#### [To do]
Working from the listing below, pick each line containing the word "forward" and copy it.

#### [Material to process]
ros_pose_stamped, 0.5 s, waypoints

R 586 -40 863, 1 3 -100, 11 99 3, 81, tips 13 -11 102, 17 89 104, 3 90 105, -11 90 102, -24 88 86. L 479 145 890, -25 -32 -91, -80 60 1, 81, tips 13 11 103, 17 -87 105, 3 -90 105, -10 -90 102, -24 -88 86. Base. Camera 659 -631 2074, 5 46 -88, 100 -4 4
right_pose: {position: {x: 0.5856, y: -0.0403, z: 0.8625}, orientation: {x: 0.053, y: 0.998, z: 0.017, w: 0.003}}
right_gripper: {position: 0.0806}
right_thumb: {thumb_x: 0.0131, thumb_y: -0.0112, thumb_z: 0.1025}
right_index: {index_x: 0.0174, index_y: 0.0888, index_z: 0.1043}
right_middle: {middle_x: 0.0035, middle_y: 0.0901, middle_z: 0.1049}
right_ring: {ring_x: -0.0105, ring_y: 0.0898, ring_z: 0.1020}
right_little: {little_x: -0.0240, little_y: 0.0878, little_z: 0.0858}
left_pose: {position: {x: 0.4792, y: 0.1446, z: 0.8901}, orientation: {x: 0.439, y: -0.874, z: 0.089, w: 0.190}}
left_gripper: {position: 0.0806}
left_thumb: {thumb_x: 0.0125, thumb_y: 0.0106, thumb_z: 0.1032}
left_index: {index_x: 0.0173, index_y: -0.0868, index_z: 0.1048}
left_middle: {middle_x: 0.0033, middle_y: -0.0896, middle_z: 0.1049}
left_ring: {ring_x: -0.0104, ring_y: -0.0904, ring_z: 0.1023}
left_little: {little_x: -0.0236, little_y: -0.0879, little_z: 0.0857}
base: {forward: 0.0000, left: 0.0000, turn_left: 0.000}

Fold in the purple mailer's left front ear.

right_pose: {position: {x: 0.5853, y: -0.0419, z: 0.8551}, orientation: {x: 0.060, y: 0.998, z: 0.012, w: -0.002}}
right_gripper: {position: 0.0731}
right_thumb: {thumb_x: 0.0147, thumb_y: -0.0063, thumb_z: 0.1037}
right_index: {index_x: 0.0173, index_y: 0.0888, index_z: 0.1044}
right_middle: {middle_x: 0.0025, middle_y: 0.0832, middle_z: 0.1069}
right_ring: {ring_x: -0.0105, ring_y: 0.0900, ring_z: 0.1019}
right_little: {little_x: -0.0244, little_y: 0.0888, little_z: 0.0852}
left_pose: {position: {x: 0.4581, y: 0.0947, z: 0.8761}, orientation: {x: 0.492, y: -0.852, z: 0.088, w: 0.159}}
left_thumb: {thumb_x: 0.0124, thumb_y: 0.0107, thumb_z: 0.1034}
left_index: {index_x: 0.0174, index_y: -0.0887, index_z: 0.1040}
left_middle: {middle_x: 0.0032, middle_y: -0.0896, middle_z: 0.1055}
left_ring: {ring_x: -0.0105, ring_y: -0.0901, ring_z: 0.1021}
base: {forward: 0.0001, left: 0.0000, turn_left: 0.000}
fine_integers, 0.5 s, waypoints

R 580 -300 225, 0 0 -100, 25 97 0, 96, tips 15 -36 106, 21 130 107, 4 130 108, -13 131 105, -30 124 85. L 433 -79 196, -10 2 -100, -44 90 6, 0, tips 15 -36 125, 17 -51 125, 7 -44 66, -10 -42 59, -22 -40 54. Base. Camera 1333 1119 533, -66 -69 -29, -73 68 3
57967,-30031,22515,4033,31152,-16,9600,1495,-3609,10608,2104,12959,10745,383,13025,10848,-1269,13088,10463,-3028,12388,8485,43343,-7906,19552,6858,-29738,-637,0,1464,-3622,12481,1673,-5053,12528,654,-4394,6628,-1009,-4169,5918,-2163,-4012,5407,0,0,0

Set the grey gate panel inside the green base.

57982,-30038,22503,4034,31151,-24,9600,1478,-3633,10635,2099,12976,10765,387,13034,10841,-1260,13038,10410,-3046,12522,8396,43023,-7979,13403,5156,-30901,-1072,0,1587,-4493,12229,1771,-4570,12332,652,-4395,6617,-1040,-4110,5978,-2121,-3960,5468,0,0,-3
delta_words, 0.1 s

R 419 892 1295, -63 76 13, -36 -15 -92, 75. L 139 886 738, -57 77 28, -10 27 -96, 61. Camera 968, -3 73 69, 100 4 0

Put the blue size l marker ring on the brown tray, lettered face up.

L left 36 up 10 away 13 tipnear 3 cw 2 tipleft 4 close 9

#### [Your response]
base: {forward: 0.0000, left: 0.0000, turn_left: 0.000}
base: {forward: 0.0001, left: 0.0000, turn_left: 0.000}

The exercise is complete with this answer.